The article specifically cited U.S. support for antigovernment protesters in 2009 and the implementation of new sanctions against Iran in 2013. It also cited a 2009 quote from Mr. Khamenei: “Iran does not trust America. Underneath their velvet gloves, they have hidden iron hands.”

Mr. Khameni’s website doesn’t officially acknowledge the receipt of the Obama letter.

Diplomats in Tehran and at Iran’s United Nations mission declined to comment on Mr. Khoram’s statement. Mr. Khamenei’s foreign-affairs adviser, Ali Akbar Salehi, told Iranian state media that he wasn’t aware of Mr. Obama’s outreach.

Republican lawmakers in Washington, along with Israeli and Arab leaders, have sharply attacked the letter in recent days.

Israeli Prime Minister Benjamin Netanyahu said on Sunday that the U.S. was naive to believe it could work with Iran on national security issues. He said his government wouldn’t acknowledge a nuclear accord with Tehran that didn’t drastically curtail Tehran’s ability to produce nuclear fuel.

“Remarks to the effect that Iran has moderated are overshadowed by Iran’s actual policies,” Mr. Netanyahu said before his government’s cabinet meeting on Sunday. “Israel will not countenance an agreement that leaves Iran as a nuclear threshold state. This endangers us all.”

The Republicans’ coming control of the U.S. Senate could significantly undermine Mr. Obama’s ability to implement any agreement signed with Tehran, U.S. lawmakers said.
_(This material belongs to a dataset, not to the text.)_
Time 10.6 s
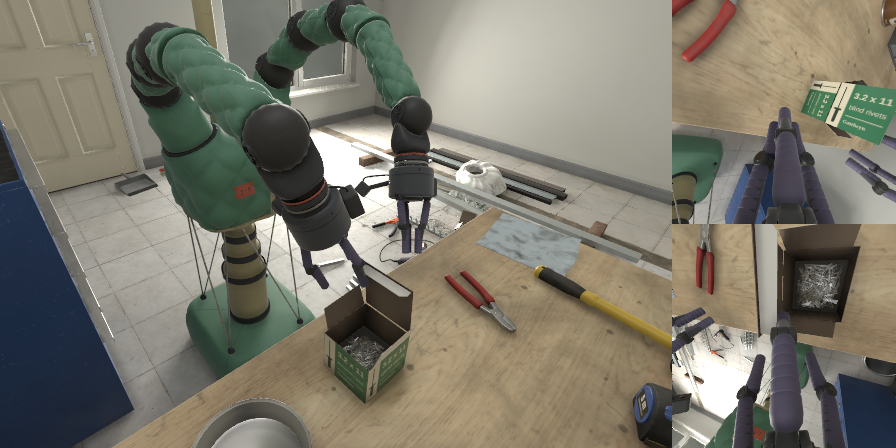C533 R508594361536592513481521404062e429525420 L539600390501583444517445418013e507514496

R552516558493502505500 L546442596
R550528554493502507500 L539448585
Republican senators say they believe they could gain the number of votes from both parties to pass new economic sanctions on Tehran that could overcome a veto by Mr. Obama. They also said they could use their majority in the Senate to force a vote on any agreement, something the White House has said it doesn’t need.
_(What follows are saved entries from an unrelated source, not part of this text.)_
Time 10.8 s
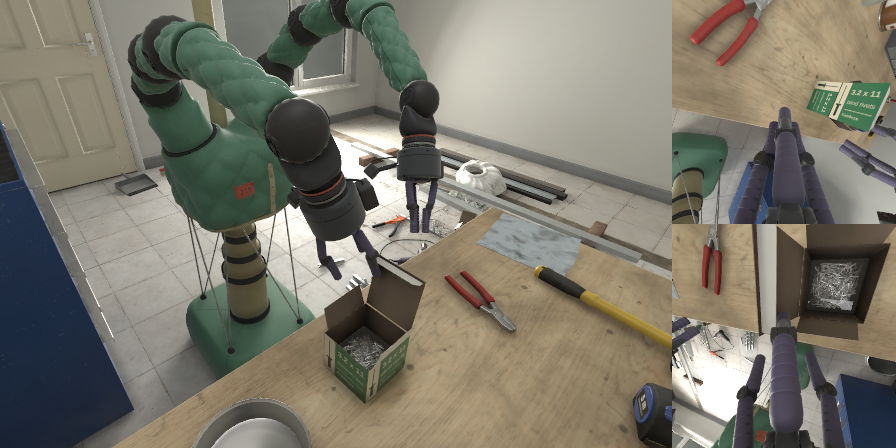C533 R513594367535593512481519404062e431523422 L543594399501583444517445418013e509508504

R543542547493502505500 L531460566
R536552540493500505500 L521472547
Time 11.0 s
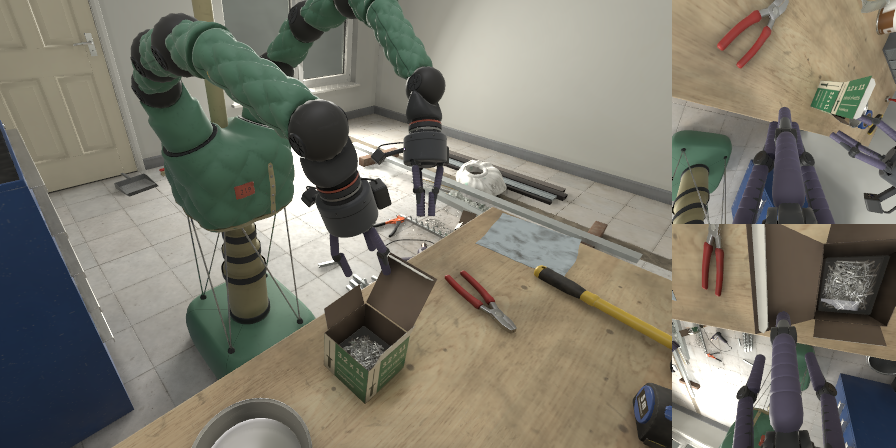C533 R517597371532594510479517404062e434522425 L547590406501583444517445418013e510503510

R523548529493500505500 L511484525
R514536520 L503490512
European diplomats said the political shifts in Washington could lead Iran’s leadership to believe their only chance to get sanctions relief is to cut an agreement with Mr. Obama now. Plunging oil prices in recent months have made Tehran’s finances even more precarious, they say.

Iran, the U.S. and other global powers are seeking to agree on a formula that would assure the international community that Tehran isn’t seeking to develop atomic weapons while still allowing in to develop a civilian nuclear program.

In turn, the U.S. and European Union would be required to loosen economic sanctions that have crippled Iran’s finances in recent years.

The main sticking points, U.S. and European officials say, are the future size of Iran’s nuclear capacity and the speed at which the Western sanctions would be removed.

The Obama administration has sought to significantly limit Tehran’s ability to produce nuclear fuel through the enrichment of uranium.

U.S. officials have said Iran should only be allowed to maintain a few thousand centrifuge machines used to enrich uranium, while Iranian leaders have said they will eventually need hundreds of thousands.

Other issues that remain in dispute are the future of an Iranian heavy-water reactor that would be capable of producing weapons-grade plutonium. The U.S. and its diplomatic allies are also seeking to drastically reduce Iran’s stockpile of material that can be used to fuel weapons.

The U.S. says it believes Iran has a clandestine program to develop nuclear weapons, which Tehran has repeatedly denied.

Oman has played a central role in a growing rapprochement between Iran and the U.S. over the past year.

Muscat was the scene of a string of secret talks between senior Iranian and American officials starting in 2012. They marked the beginning of the highest-level diplomatic contacts between Washington and Tehran since the 1979 Islamic Revolution in Iran.